Since my third week of teaching, I have also been working once a week on Thursdays with the group of students with autism. This group of students are lower functioning than the other group, and I thus join in on regular classroom activities, in French (which has been good for my own language skills! Speaking to the teachers in French, but also trying to decipher what the students say to me in French has most definitely helped my listening comprehension!). When I work in this classroom, I usually aid in arts and crafts activities, giving instructions and making sure the students follow the instructions. A lot of the students struggle with fine motor skills, so I also help with activities such as painting or colouring inside the lines, as those can be difficult for the students.

After several months of working with this class, I can finally see the impact I’ve made. Every time I walk into the classroom, I am greeted with several voices ecstatically shouting “Bonjour Cydney! Ca va?” followed by handshakes (their attempts at socializing and being polite—people with autism often lack basic social communication skills, so hellos and handshakes such as these can actually be a big deal for some people). When I’m in the classroom, students ask me questions often and reach out to me for help on difficult tasks. Seeing the positive impact of my presence in class has been really special, and I love hearing the resounding “a jeudi prochaine! (See you next Thursday!)” as class finishes each day.

As for the differences between special education in the US vs that in France, a few things have stuck out. First, however, disclaimer: I am not a special education teacher in the US, nor in France, but I have worked in special education classes and programs in both countries now, and I can offer observations from my personal experiences. In the US, there seems to be a lot more positive reinforcement with tangible rewards. For example, in the pre-school classroom that I worked in one semester, the children received one M&M occasionally for good behavior or following directions. Usually every student would get an M&M in the end, after much positive reinforcement and praise such as “thank you [student names] for following directions!” or “I love the way [student names] are following directions!” until everyone was following directions.

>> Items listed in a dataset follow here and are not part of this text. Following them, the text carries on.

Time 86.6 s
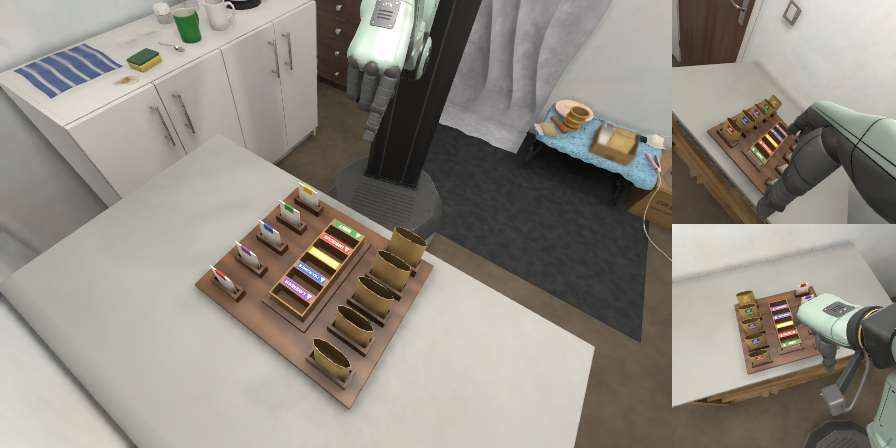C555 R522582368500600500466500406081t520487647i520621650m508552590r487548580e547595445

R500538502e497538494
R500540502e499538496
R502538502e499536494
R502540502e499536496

This doesn’t seem to happen with the groups I work with in France. However, the teachers are always encouraging in France, and are very creative in getting answers or comments from students. The group of students with autism in France often have lessons on social interactions, emotions, and how to act in situations, something that I’m not sure happens in all special ed classrooms in the US. As for similarities, both countries use picture representations everywhere—in assignments, directions, class rules, etc., and students often get individual attention as there is more than one teacher in the class.

I know that many more differences exist, but those go deep into the systems and ideologies and would take much more than an already too long blog post to explain! I thought that some of the small things I’ve noticed, though, both different and similar, were worth noting.

If you have any questions or comments, I’d love to hear! I’ve very much enjoyed my experiences working in the special education classrooms in France as part of my Fulbright.


Thanks for reading! xox



Strasbourg: Capitale de Noël

Hello friends and family! I’m back! I know a lot of you avid readers have been dying for more posts! 😉 I apologize for the long delay, though, life got busy around the holidays and then getting back into a routine. This post will be about my life during the holidays because a lot happened, and Strasbourg (and the Alsace region in general, really) is a truly magical place during Christmas. Enjoy 🙂


Christmas in Strasbourg unofficially begins the week after Halloween–meaning the Monday after Halloween, the giant Christmas tree was brought to Place Kleber (the main square in the city), and a team of people began reassembling the tree branch-by-branch. By the weekend after Thanksgiving–which is not normally celebrated in France, obviously, but was eagerly and enthusiastically celebrated in my little apartment with my flatmates and 25 or so of our new friends from around the world, many of whom were celebrating their first Thanksgiving! And let me just say it was a lot of fun sharing one of our biggest holidays, and my favorite holiday, with friends from around the world who don’t usually celebrate it, especially when we Americans couldn’t be with our families–anyway, by the weekend after Thanksgiving, the giant Christmas tree, along with all the Christmas market stands, were ready to present themselves to the residents and tourists of Strasbourg. My friend Carlos and I went to the tree-lighting celebration, which was pretty cool. For the following 4 weeks, Strasbourg was overflowing with Christmas spirit, and thus tourists eager to experience said Christmas spirit. Christmas lights lined every inch of the city, the smell of “vin chaud” (mulled wine) and crêpes filled every corner, and the soft sound of Christmas music seemed to come and go around the entire city. The markets were filled with everything from trinkets to Christmas ornaments to typical Alsatian treats–you could pretty much find any and everything at the stands in the markets. If anyone is ever thinking about traveling to Europe during the Christmas season in the future, I highly recommend you stop in Strasbourg, the aptly nicknamed “Capital of Christmas.” And while you’re in Strasbourg, you might as well adventure to the small Alsatian towns around Strasbourg, which also celebrate Christmas with markets! Just be aware that the city and surrounding towns are crazy busy during the Christmas season..but it’s worth it, in my opinion!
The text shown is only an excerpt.